Un coût qui varie selon le tracé final
Bien que son tracé définitif n'ait pas encore été révélé, le futur gazoduc nord-ouest-africain devrait longer la côte ouest-africaine. Si l'option sous-marine est finalement privilégiée par le Maroc et le Nigéria, le gazoduc devrait coûter à lui seul plus de 20 milliards de dollars, selon les premières estimations et les spécificités du projet. Son tracé a fait l'objet de plusieurs spéculations, à l'instar de la carte présentée en décembre par Jeune Afrique et celle de Médias 24.
Le projet de gazoduc offshore qui devrait relier le Nigéria au Maroc, puis à l'Europe. / Ph. Jeune Afrique
Cette infrastructure gazière est cofinancée par le fonds souverain du Maroc, Ithmar Capital et celui du Nigéria, Sovereign Investment Authority (NSIA). D'autres investisseurs pourront rejoindre le tour de table en fonction du coût et du montage financiers du projet.
Le 4 décembre dernier, Ithmar Capital annonçait la couleur : l'objectif de ce gazoduc consiste à «accélérer les projets d'électrification» dans toute la région de l'Afrique de l'Ouest et «créer un marché régional compétitif de l'électricité». Le fonds souverain cite aussi le développement des pôles industriels intégrés dans la sous-région dans des secteurs tels que l'industrie, l'agrobusiness et les engrais. Un développement qui devrait permettre d'attirer des capitaux étrangers, d'améliorer la compétitivité des exportations et de stimuler la transformation locale des ressources naturelles.
Cet ambitieux projet, discuté en marge de la COP22 à Marrakech en novembre dernier par le monarque et son homologue nigérian, a d'ailleurs fait l'objet d'un accord de partenariat stratégique et d'un mémorandum d'entente entre Ithmar Capital et NSIA en décembre 2016. Les préparatifs se sont poursuivis en marge des 39 déplacements de Mohammed VI en Afrique.
Un coup de boost pour «Gas To Power»?
A la veille de la conclusion de l'accord, le groupe Office chérifien des phosphates (OCP) et le milliardaire nigérian Aliko Dangote annonçaient en décembre dernier un investissement croisé dans le secteur des engrais. Il s'agit d'une «importante plateforme de production de fertilisants, alimentée par le phosphate marocain et le gaz nigérian, ainsi qu'une unité de fabrication d'acide phosphorique à Jorf Lasfar, au Maroc», précise Jeune Afrique. Ces deux unités nécessiteront un investissement de 2,5 milliards de dollars.

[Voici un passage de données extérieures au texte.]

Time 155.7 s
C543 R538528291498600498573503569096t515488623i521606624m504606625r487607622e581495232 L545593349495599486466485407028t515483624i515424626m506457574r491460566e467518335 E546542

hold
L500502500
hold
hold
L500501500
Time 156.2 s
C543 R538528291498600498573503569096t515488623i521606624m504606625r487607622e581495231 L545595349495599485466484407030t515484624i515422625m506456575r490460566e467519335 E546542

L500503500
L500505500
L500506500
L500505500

Le gazoduc nord-ouest africain s'inscrit dans le projet marocain «Gas To Power», qui vise le développement d'infrastructures et d'installations gazières et électriques. En janvier dernier, l'Office national de l'électricité et de l'eau potable (ONEE) a confié au cabinet d'avocats londonien Ashurst et à HSBC Bank Middle East Limited, filiale émiratie de la banque britannique HSBC, l'assistance et le conseil juridique du projet.

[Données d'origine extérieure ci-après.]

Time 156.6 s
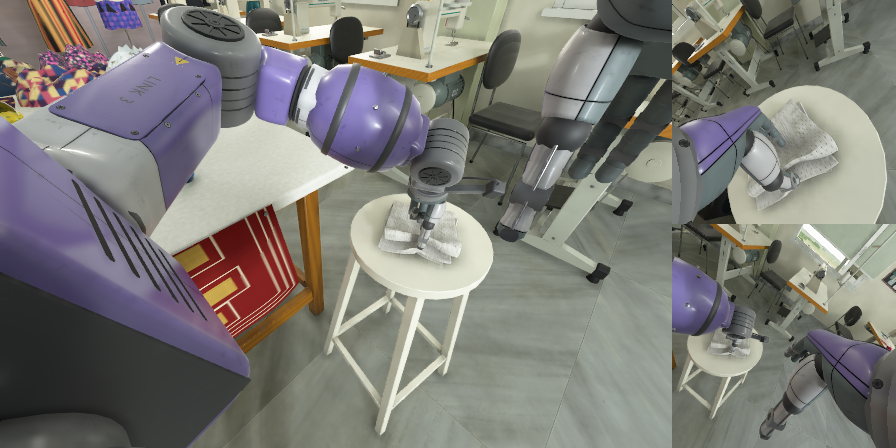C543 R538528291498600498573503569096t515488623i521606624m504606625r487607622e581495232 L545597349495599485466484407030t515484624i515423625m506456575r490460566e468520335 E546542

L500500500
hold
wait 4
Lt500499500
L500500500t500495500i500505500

A travers «Gas To Power», le Maroc compte développer deux centrales d'une capacité de 1200 MW chacune, à Jorf Lasfar et à Dhar Doum (environs 120 km au sud de Tanger). Avec un investissement de près de 20 milliards de dirhams, le royaume envisage aussi de construire un terminal de gaz naturel liquéfié (GNL) pour la réception, le stockage et la regazéification. Une autre option est envisageable : celle du gazoduc nord-ouest africain, au détriment du raccord du nouveau terminal GNL avec le Gazoduc Maghreb-Europe (GME) qui relie l'Algérie à l'Espagne via le Maroc.